Parallel Motion Planning Using Poisson-Disk Sampling

We present a rapidly exploring-random-tree-based parallel motion planning algorithm that uses the maximal Poisson-disk sampling scheme. Our approach exploits the free-disk property of the maximal Poisson-disk samples to generate nodes and perform tree expansion. Furthermore, we use an adaptive scheme to generate more samples in challenging regions of the configuration space. The Poisson-disk sampling results in improved parallel performance and we highlight the performance benefits on multicore central processing units as well as manycore graphics processing units on different benchmarks.

Simulating high-DOF human-like agents using hierarchical feedback planner

We present a multi-agent simulation algorithm to compute the trajectories and full-body motion of human-like agents.
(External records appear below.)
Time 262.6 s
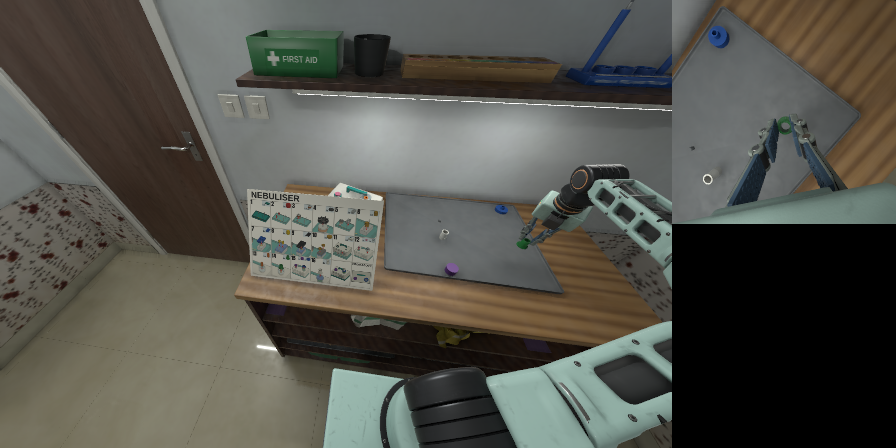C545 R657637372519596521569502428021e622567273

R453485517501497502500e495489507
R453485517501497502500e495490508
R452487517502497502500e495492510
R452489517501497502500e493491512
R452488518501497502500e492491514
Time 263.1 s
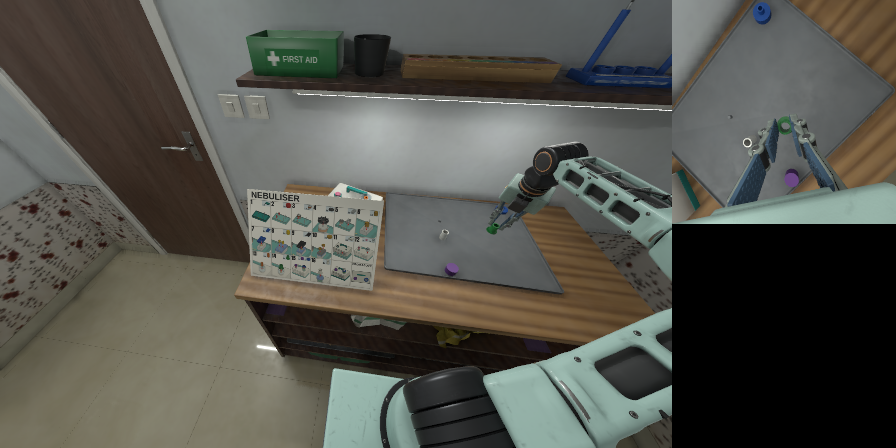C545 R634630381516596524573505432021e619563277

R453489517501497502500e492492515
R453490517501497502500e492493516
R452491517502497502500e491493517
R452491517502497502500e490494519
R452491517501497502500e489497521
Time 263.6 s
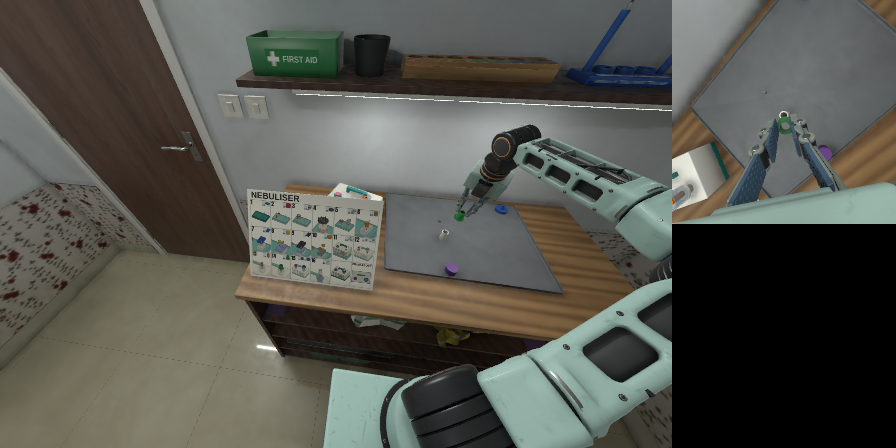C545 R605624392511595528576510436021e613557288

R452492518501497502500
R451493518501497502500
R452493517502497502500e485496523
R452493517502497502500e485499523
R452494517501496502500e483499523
Our formulation uses a coupled approach that combines 2D collision-free navigation with high-DOF human motion simulation using a behavioral finite state machine. In order to generate plausible pedestrian motion, we use a closed-loop hierarchical planner that satisfies dynamic stability, biomechanical, and kinematic constraints, and is tightly integrated with multi-agent navigation. Furthermore, we use motion capture data to generate natural looking human motion. The overall system is able to generate plausible motion with upper and lower body movements and avoid collisions with other human-like agents. We highlight its performance in indoor and outdoor scenarios with tens of human-like agents.

Smooth and Dynamically Stable Navigation of Multiple Human-Like Robots

We present a novel algorithm for smooth and collision-free navigation for multiple human-like robots. Our approach combines reciprocal collision avoidance with kinematic and dynamic stability constraints to compute a non-oscillatory trajectory for each high-DOF robot. We use a multi-level optimization algorithm that combines acceleration-velocity obstacles with trajectory optimization. We highlight our algorithm’s performance in different environments containing multiple human-like robots with tens of DOFs.
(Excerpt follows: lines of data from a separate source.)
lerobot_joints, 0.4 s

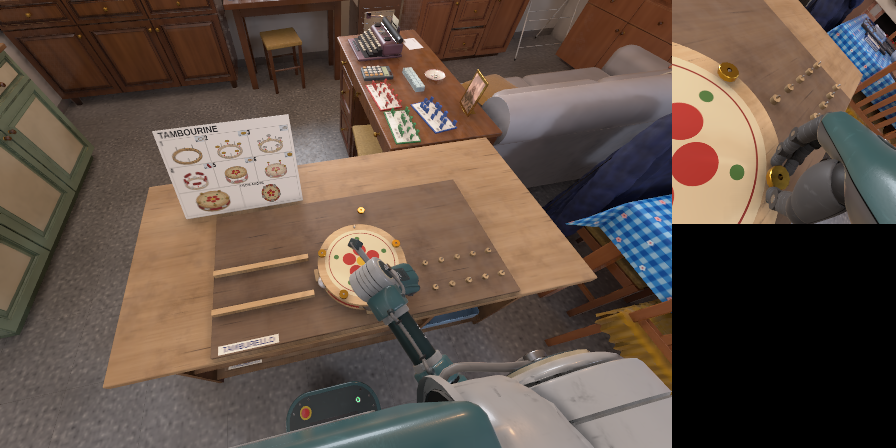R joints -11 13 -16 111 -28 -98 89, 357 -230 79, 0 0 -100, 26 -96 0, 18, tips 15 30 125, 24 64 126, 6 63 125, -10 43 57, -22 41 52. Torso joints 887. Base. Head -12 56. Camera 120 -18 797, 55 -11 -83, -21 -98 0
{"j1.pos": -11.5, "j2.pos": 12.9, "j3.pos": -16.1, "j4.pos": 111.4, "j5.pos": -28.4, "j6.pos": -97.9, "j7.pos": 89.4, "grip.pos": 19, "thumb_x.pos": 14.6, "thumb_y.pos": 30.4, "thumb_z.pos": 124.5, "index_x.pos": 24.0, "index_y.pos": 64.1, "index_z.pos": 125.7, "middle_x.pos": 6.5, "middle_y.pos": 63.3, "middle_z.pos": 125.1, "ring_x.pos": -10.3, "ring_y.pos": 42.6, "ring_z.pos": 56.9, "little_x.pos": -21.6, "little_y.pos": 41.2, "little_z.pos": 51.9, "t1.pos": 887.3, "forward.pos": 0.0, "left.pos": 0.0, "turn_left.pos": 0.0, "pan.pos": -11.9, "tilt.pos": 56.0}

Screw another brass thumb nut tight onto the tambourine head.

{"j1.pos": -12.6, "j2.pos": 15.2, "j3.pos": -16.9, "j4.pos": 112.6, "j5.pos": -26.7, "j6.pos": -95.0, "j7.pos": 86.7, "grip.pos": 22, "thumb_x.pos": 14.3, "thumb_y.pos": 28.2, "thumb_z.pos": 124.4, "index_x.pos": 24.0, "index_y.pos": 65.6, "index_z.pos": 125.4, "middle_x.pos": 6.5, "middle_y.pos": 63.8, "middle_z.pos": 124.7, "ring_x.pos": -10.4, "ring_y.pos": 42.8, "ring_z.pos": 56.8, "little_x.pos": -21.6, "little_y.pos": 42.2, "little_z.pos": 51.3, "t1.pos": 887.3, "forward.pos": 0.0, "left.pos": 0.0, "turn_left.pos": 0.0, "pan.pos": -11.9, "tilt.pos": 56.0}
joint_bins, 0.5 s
Parallel cartesian planning in dynamic environments using constrained trajectory planning

We present a parallel Cartesian planning algorithm for redundant robot arms and manipulators. We pre-compute a roadmap, that takes into account static obstacles in the environment as well as singular configurations. At runtime, multiple paths in this roadmap are computed as initial trajectories for an optimization-based planner that tends to satisfy various constraints corresponding to demands on the trajectory, including end-effector constraints, collision-free, and non-singular. We highlight and compare the performance of our parallel planner using 7-DOF arms with other planning algorithms. To the best of our knowledge, this is the first approach that can compute smooth and collision-free trajectories in complex environments with dynamic obstacles.
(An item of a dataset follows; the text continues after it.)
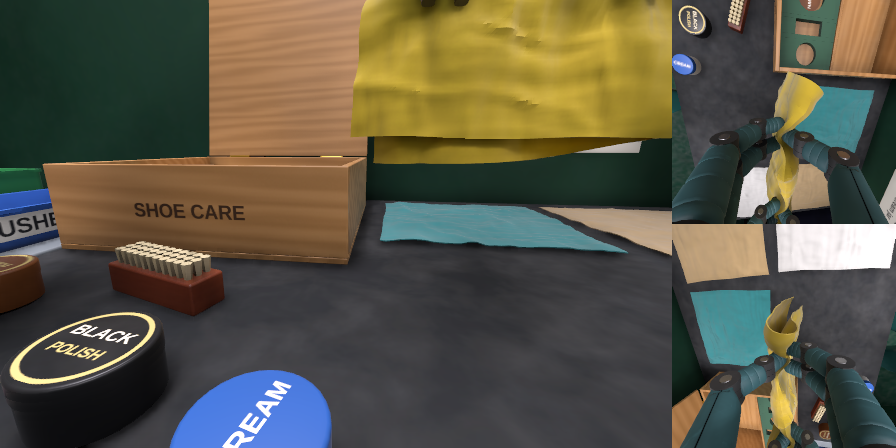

Spoke-Darts for High-Dimensional Blue Noise Sampling

Blue noise sampling has proved useful for many graphics applications, but remains underexplored in high-dimensional spaces due to the difficulty of generating distributions and proving properties about them. We present a blue noise sampling method with good quality and performance across different dimensions. The method, spoke-dart sampling, shoots rays from prior samples and selects samples from these rays. It combines the advantages of two major high-dimensional sampling methods: the locality of advancing front with the dimensionality-reduction of hyperplanes, specifically line sampling. We prove that the output sampling is saturated with high probability, with bounds on distances between pairs of samples and between any domain point and its nearest sample. We demonstrate spoke-dart applications for approximate Delaunay graph construction, global optimization, and robotic motion planning. Both the blue-noise quality of the output distribution and the adaptability of the intermediate processes of our method are useful in these applications.